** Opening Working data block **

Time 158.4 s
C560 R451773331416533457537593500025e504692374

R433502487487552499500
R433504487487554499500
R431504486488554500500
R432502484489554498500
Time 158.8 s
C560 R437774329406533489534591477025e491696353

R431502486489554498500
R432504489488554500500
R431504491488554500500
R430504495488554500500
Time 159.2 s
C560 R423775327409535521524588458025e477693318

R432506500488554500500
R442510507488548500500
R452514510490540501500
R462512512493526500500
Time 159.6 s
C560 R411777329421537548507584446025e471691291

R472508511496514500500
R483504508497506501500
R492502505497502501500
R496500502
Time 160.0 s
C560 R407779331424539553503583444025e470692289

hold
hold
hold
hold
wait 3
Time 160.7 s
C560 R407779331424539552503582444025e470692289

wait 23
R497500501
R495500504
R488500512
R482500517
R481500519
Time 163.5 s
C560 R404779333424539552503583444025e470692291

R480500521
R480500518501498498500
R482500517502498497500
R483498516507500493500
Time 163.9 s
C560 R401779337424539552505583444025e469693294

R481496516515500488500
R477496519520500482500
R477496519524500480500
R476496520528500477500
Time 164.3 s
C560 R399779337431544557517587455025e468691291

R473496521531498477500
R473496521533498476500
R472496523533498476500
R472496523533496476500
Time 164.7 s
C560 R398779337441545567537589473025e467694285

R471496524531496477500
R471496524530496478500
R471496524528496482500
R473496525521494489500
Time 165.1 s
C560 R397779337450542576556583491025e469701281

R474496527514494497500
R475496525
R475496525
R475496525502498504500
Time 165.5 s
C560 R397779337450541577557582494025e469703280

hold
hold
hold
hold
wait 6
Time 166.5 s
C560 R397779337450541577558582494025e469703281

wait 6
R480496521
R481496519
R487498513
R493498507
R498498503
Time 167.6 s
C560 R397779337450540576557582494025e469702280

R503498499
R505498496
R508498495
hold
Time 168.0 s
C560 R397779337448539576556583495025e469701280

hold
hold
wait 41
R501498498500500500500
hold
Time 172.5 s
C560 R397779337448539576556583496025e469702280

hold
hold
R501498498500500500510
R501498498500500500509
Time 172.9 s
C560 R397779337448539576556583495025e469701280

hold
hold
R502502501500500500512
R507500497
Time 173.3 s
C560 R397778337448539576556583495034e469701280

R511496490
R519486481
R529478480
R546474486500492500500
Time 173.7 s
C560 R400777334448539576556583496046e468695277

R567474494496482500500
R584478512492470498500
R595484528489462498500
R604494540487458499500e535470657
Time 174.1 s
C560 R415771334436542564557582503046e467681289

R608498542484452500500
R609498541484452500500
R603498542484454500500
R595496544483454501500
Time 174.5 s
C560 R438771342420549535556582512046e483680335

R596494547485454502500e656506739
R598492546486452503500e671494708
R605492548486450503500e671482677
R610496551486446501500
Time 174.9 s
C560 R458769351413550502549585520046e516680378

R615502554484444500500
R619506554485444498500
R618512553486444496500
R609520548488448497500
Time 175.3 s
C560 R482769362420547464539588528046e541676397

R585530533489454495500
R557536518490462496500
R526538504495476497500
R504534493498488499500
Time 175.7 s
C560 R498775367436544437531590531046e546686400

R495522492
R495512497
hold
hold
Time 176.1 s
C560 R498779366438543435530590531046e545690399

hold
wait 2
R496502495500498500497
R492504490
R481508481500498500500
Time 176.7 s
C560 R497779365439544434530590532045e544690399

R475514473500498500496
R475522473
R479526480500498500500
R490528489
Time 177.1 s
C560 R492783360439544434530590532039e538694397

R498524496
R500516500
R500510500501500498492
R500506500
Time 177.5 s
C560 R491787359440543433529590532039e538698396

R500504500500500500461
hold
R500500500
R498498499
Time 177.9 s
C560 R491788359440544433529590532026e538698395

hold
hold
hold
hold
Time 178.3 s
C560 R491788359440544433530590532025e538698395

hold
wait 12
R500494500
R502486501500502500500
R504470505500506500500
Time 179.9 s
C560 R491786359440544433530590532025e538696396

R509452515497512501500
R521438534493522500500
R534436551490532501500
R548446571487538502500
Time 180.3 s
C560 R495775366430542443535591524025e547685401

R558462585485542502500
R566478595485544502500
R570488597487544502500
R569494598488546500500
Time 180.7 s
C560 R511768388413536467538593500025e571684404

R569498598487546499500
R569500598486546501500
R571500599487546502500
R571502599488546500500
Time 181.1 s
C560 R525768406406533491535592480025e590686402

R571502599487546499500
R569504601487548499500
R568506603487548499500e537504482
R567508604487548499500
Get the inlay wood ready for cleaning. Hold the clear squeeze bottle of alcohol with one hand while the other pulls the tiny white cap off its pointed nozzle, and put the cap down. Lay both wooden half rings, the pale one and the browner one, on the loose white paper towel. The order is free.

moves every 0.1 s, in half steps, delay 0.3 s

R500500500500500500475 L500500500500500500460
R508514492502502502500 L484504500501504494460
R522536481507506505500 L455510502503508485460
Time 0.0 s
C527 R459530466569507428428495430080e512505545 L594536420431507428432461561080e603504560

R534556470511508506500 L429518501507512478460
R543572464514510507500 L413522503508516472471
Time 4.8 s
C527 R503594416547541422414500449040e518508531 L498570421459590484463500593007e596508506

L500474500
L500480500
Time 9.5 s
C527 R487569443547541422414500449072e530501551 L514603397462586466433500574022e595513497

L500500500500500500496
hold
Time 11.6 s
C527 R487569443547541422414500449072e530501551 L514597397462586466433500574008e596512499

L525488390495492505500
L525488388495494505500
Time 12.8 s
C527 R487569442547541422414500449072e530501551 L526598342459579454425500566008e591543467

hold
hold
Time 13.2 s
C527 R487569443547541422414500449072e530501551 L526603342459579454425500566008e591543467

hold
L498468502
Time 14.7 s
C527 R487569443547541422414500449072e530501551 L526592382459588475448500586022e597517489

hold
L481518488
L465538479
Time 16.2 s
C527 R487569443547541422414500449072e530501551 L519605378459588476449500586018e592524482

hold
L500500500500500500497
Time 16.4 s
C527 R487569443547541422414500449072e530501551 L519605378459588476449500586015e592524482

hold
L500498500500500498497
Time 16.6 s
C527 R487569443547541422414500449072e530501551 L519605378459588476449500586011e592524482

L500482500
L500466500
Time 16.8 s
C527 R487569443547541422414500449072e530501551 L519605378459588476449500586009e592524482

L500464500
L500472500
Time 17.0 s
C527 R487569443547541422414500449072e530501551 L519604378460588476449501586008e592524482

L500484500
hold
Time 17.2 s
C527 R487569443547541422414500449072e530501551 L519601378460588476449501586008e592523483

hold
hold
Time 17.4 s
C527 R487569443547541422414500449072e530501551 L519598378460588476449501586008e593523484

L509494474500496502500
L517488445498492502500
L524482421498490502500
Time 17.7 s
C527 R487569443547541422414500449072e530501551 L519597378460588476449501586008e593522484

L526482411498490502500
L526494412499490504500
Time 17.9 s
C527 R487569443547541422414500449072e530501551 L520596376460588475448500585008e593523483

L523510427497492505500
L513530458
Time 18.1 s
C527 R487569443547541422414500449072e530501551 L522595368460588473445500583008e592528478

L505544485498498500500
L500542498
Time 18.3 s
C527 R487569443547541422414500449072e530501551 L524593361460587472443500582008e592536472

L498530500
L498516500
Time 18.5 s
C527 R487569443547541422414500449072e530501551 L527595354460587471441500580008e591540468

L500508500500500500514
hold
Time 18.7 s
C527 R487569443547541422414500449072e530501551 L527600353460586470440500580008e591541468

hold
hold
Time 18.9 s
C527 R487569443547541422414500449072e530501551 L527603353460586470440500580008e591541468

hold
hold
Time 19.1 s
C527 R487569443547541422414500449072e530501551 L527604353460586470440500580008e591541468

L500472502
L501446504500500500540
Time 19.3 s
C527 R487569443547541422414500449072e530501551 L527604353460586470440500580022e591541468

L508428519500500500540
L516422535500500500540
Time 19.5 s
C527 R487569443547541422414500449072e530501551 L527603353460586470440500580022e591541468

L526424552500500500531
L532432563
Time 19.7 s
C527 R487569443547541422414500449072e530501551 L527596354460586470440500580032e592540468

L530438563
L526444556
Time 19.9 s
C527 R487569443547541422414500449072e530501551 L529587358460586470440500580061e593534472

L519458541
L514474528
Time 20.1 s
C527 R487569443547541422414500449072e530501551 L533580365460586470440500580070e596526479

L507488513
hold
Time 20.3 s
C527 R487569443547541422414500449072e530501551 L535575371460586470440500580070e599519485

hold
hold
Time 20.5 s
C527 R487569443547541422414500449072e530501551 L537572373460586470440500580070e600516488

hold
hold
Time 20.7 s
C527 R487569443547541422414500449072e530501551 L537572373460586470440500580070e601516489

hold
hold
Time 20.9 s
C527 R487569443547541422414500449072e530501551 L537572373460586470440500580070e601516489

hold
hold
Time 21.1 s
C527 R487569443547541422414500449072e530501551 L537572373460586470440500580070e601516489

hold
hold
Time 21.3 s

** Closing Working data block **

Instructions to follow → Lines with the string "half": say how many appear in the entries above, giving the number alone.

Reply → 2